Hi,
For a better acceptance by (new) developers and maintainers, I would also suggest/agree on "dropping" (archiving in a separate repo) a large portion of git repo history - currently a (new) contributor has to download ~1.15 GiB of data.
I disagree on this part, history is important and I want to keep it alive and non interrupted as long as possible. That said: Weblate generate very large diffs (unless I am mistaken), maybe this point could be discussed to start having a lighter history in the future.
- do not accept translation updates for MAINT_X_Y
- accept only rebased PR
Translations are managed by Weblate, I would agree disabling them for non supported versions but for now except new languages it does not make any harm.
- dropping "4.9.0.1" versioning scheme in favour for correct semantic
versioning: X.Y.Z -- and sticking to RELEASE_X_Y_Z_ as tag name scheme
I agree
-- I would even agree on renaming old tags from "X.Y.Z.0" to RELEASE_X_Y_Z", or drop them if they are duplicates
I can not agree for historical and technical reasons, tag should not be changed as they are GPG signed.
- having only one branch per minor version for maintenance
-- with MAINT_X_Y as scheme -- master/main diverges into MAINT_ on feature freeze for next major release
- not/never merging from MAINT_X_Y
-- just cherry-picking if required/suitable.
I would prefer continuing to do merging unless the code bases are too much different (for example 4.9 and 5.1).

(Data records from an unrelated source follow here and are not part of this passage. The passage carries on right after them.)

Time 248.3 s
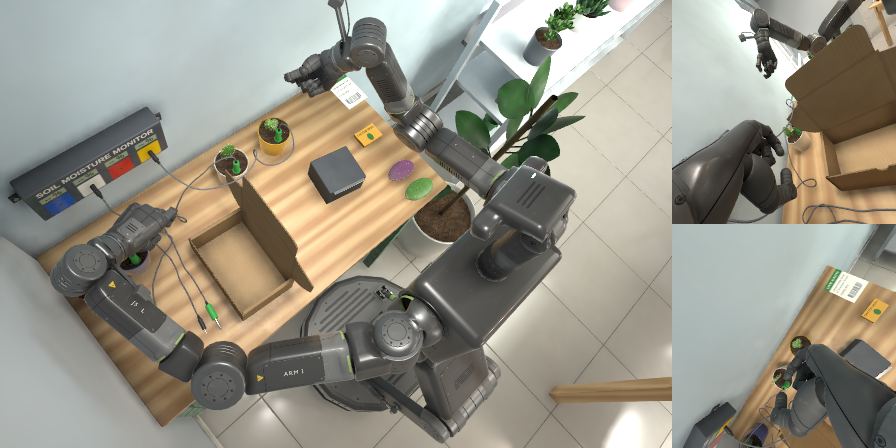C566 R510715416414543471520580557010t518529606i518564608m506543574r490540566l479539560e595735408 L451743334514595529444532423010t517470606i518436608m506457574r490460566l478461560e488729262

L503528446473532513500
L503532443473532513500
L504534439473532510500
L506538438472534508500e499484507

Then cherry-picking is a good solution, but I would really note that for security research it is very important to know where the commit is from.. (like a merge would let the user know). For the record I often have to search when commits where added, for what reason and if they where added on other branches too to give references to the Debian security tracking tool (or team). Identifying the affected versions are a big part of this cherry-pick topic.
William Le 2022-02-01 11:30, Sebastian Mendel a écrit :
Thanks Isaac for bringing this up,
I agree on:
- dropping "4.9.0.1" versioning scheme in favour for correct semantic
versioning: X.Y.Z -- and sticking to RELEASE_X_Y_Z_ as tag name scheme -- I would even agree on renaming old tags from "X.Y.Z.0" to RELEASE_X_Y_Z", or drop them if they are duplicates
- having only one branch per minor version for maintenance
-- with MAINT_X_Y as scheme -- master/main diverges into MAINT_ on feature freeze for next major release
- not/never merging from MAINT_X_Y
-- just cherry-picking if required/suitable.
I would also suggest:
- do not accept translation updates for MAINT_X_Y
- accept only rebased PR
all for a better acceptance by (new) developers and maintainers
For a better acceptance by (new) developers and maintainers, I would also suggest/agree on "dropping" (archiving in a separate repo) a large portion of git repo history - currently a (new) contributor has to download ~1.15 GiB of data.
Sebastian
Am Sa., 22. Jan. 2022 um 01:53 Uhr schrieb Isaac Bennetch bennetch@gmail.com:
Hi,
It has occurred to me that our current branches have diverged significantly from QA_4_9 and that our current system of merging any change from QA_4_9 to QA_5_1 then to master doesn't seem ideal to me any longer. This makes security merges difficult.
This got messy at the point where we decided to continue supporting 4.9 for urgent fixes and security fixes, because prior to 4.9, security fixes would generally be assigned a fourth version number (such as 2.11.2.2 or 4.1.14.8). That fourth version number does not conform very well with semver and we've adapted to releasing a new "patch" release for security fixes (4.9.7, for instance). Under the older system, a branch MAINT_4_1_14 would be created for the security fixes for 4.1.14.x, because a QA_ branch would get merged ahead to newer branches but the MAINT branch was not meant to be merged. Similar changes could be git cherry-picked to future branches instead.
Here's what I'm proposing:
- Make a break from merging QA_4_9, remove the QA_4_9 branch and
replace it with MAINT_4_9 (not MAINT_4_9_8, which would be the old way). We're really getting towards the end of wanting to support 4.9 anyway, but this will allow us to maintain 4.9 without complicated merges to the 5.x branches. It's easy to see how we got in this situation because at first we were still sort of supporting 4.9 for bug fixes and slowly switched to security only, but this is a good time to commit to doing this the right way.
As a reminder, since we're releasing 5.2.0-rc1, QA_5_2 is going to be created from master, and QA_5_2 will be frozen for new features; it will become bug fix only. Once 5.2.0 is officially released, QA_5_1 will be removed. I don't believe this will cause any problems with compatibility with very old PHP versions as there should be significant overlap.